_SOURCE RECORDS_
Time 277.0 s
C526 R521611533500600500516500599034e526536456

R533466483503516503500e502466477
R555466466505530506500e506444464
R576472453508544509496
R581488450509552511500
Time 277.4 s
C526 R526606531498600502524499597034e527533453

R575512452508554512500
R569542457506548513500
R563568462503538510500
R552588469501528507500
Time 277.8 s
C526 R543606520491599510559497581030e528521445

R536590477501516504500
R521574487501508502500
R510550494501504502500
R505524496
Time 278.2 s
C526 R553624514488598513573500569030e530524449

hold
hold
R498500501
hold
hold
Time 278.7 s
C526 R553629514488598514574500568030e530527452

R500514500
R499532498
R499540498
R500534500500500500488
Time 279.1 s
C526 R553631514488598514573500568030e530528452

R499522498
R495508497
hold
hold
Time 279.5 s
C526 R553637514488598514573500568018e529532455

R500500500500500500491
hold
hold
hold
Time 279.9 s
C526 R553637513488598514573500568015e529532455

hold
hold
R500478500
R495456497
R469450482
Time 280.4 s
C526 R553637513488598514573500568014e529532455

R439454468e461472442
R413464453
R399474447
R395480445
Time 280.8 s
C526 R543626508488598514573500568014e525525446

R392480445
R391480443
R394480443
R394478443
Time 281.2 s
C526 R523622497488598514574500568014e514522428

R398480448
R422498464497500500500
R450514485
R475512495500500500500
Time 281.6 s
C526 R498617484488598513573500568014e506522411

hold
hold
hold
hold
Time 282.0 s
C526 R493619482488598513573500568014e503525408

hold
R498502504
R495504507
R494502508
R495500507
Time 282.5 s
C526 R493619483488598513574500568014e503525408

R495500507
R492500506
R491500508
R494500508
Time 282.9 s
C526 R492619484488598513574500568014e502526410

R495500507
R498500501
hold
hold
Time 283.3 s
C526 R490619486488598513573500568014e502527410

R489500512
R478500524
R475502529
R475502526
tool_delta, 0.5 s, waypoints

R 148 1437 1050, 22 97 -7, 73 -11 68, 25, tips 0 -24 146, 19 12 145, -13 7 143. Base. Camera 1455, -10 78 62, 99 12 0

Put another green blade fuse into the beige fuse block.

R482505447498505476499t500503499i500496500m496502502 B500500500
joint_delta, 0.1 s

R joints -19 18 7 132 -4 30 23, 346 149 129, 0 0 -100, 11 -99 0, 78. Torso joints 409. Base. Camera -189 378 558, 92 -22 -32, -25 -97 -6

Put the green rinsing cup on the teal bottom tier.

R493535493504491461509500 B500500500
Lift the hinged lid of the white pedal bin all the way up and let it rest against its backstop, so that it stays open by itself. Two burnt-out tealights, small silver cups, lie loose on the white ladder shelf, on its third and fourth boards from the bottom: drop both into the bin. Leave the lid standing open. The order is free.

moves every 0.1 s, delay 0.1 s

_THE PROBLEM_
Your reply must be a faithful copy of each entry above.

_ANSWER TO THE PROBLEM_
Time 277.0 s
C526 R521611533500600500516500599034e526536456

R533466483503516503500e502466477
R555466466505530506500e506444464
R576472453508544509496
R581488450509552511500
Time 277.4 s
C526 R526606531498600502524499597034e527533453

R575512452508554512500
R569542457506548513500
R563568462503538510500
R552588469501528507500
Time 277.8 s
C526 R543606520491599510559497581030e528521445

R536590477501516504500
R521574487501508502500
R510550494501504502500
R505524496
Time 278.2 s
C526 R553624514488598513573500569030e530524449

hold
hold
R498500501
hold
hold
Time 278.7 s
C526 R553629514488598514574500568030e530527452

R500514500
R499532498
R499540498
R500534500500500500488
Time 279.1 s
C526 R553631514488598514573500568030e530528452

R499522498
R495508497
hold
hold
Time 279.5 s
C526 R553637514488598514573500568018e529532455

R500500500500500500491
hold
hold
hold
Time 279.9 s
C526 R553637513488598514573500568015e529532455

hold
hold
R500478500
R495456497
R469450482
Time 280.4 s
C526 R553637513488598514573500568014e529532455

R439454468e461472442
R413464453
R399474447
R395480445
Time 280.8 s
C526 R543626508488598514573500568014e525525446

R392480445
R391480443
R394480443
R394478443
Time 281.2 s
C526 R523622497488598514574500568014e514522428

R398480448
R422498464497500500500
R450514485
R475512495500500500500
Time 281.6 s
C526 R498617484488598513573500568014e506522411

hold
hold
hold
hold
Time 282.0 s
C526 R493619482488598513573500568014e503525408

hold
R498502504
R495504507
R494502508
R495500507
Time 282.5 s
C526 R493619483488598513574500568014e503525408

R495500507
R492500506
R491500508
R494500508
Time 282.9 s
C526 R492619484488598513574500568014e502526410

R495500507
R498500501
hold
hold
Time 283.3 s
C526 R490619486488598513573500568014e502527410

R489500512
R478500524
R475502529
R475502526
tool_delta, 0.5 s, waypoints

R 148 1437 1050, 22 97 -7, 73 -11 68, 25, tips 0 -24 146, 19 12 145, -13 7 143. Base. Camera 1455, -10 78 62, 99 12 0

Put another green blade fuse into the beige fuse block.

R482505447498505476499t500503499i500496500m496502502 B500500500
joint_delta, 0.1 s

R joints -19 18 7 132 -4 30 23, 346 149 129, 0 0 -100, 11 -99 0, 78. Torso joints 409. Base. Camera -189 378 558, 92 -22 -32, -25 -97 -6

Put the green rinsing cup on the teal bottom tier.

R493535493504491461509500 B500500500
Lift the hinged lid of the white pedal bin all the way up and let it rest against its backstop, so that it stays open by itself. Two burnt-out tealights, small silver cups, lie loose on the white ladder shelf, on its third and fourth boards from the bottom: drop both into the bin. Leave the lid standing open. The order is free.

moves every 0.1 s, delay 0.1 s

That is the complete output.